If in late 80`s Lean approach in manufacturing industry mostly appealed to reduction of waste, now principles of Lean management progressed far beyond to green approach and full optimization of all processes in supply chain which affect businesses flexibility by all means. Today we talk about the New Lean approach. And it fits well to the manufacturing and to the logistics services providers as well.
What the New Lean understanding truly means? If all parties of supply chain industry strive for better results reducing waste and tailoring services and production towards changing needs of end-customer. New Lean – means forward looking supply chain were waste reduction processes are taken from more general approach and all parts are driven further to be leaner, quicker and more agile for upcoming tailoring. More flexible the business operates, more efficient the outcome is. It is estimated that current technological advances such as industrial robots, self-driving vehicles, all solutions for business management helps to increase the operational productivity by 66%. Business development experts from international transportation and logistics holding AsstrA-Associated Traffic AG describes key elements of new Lean business system.
Optimization is a core of the New Lean system
One of the biggest new Lean challenge is integration of separate business operations to united, fully optimized system where all parts including production, marketing, distribution and transportation perform efficiently.
“In order to make all components of business operating in supply chain work leaner, you must ensure that not only waste optimization has been adequately set up in your inner operational structure, but all other parts also work efficiently for higher profitability means. Full operational optimization helps to reduce waste, save expenses and get better ROI”, - says AsstrA COO, Denis Gural.
Moreover, new Lean is not just about cutting waste – it is mostly about finding the best way to remove waste and often the way to do so is not to have what to cut. Agile forecasting of supply and demand changes of particular product allows to plan production volume more accurately then the waste is eliminated. Another way to get the production leaner is to adopt technological advances helping to have fully tailored for end-customer`s needs production amounts: usage of robotics and alternative manufacturing which is still on development like 3D printing and similar small scale manufacturing options can finely serve for leaner results of an enterprise.

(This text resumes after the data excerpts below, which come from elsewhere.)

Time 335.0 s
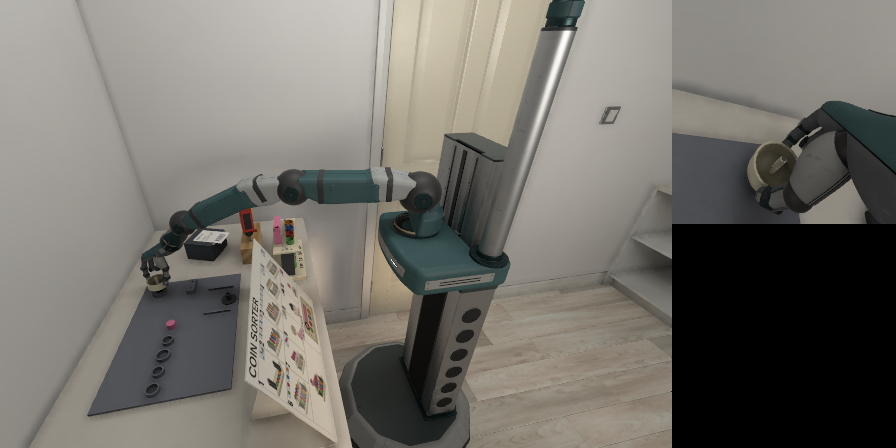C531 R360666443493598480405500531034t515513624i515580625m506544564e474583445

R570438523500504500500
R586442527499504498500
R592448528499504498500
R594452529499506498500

“Full optimization of business processes in supply chain means the commitment that it is a never ending process and improvements can not the once set and forgotten: be prepared for definition, redefinition and constant agility improvements. Cause sole technological or structural solution for waste reduction do not exist”, - adds D. Gural.
New Lean integration into whole supply chain
New Lean approach requires agility improvements implemented in whole supply chain system. From manufacturing, carrier to vendor – all parties should work for the sake of waste elimination. Transportation services providers are the link between other supply chain members on which the speed of delivery, final execution and conformity for demand depends. New Lean approach for transportation and logistics industry is nothing new – whilst companies are yet slow to adopt modern IT and robotics solutions to their operational core.
“In order to adequately correspond for lean manufacturer needs, transportation services provider must be fully technologically and structurally prepared for a speedy performance of shipping processes. Developed routes, up-to-date and modernly equipped transport vehicles and ability of transportation provider to be where the manufacturer or vendor needs it – are three main elements for transportation business to be lean”, - comments D.Gural.
For it`s Partners in supply chain, AsstrA organizes value stream where raw materials are being shipped to the manufacturer, where they are processed to a final product and then AsstrA transports goods to the vendor, where final customer gets it. The goal for the New Lean leader is to balance the work in the supply chain system to fully optimized processing where a profit margin is at it`s highest.
“Resource efficiency and delivery speed form optimal balance of excess capacity. By producing little bit less, you can get much more output and do it much faster, that`s a magic trick. Time is money in innovation. Build quality into your system: for example in low-volume manufacturing BIM is a life-changer and in any other industry the routine could be automated by technology. Absorb the knowledge from the surrounding world and implement it into your business faster than your competitors does – that is our golden rule”, - says D.Gural.
While working in a multicultural environment, transportation and logistics services provider AsstrA collected much of experience and knowledge created through innovation efforts. Having implemented newest logistics management systems, renewed and eco-wisely planned transport vehicles park, automated solutions for cargo leading documentation and navigation of cargo movement on a real time basis – these indicators helps to serve for the lean supply chain goals.
“Building relationships, measuring transportation performance and cross-function thinking are essential between manufacturer or vendor and transportation provider. To build a lean supply chain, enterprises should work on long-term relationships with a carriers and 3PL providers in order to stabilize the performance of whole supply chain of particular goods. 25 years of experience in global transportation of AsstrA has proven that the leaner and better tailored industry`s results depend a lot on stable, on-going and committed work of all parts of supply chain. Trust between different members of the supply chain is a key to success”, - concludes D.Gural.
Now AsstrA operates in all European and Asian regions with a recent and strong expansion into Central Asian and especially Chinese supply chain markets. Having on-ground units in 16 different countries and geographically covering more than 70 different countries with a developed transportation routes ensures leaner adjustment to general supply chain parties needs.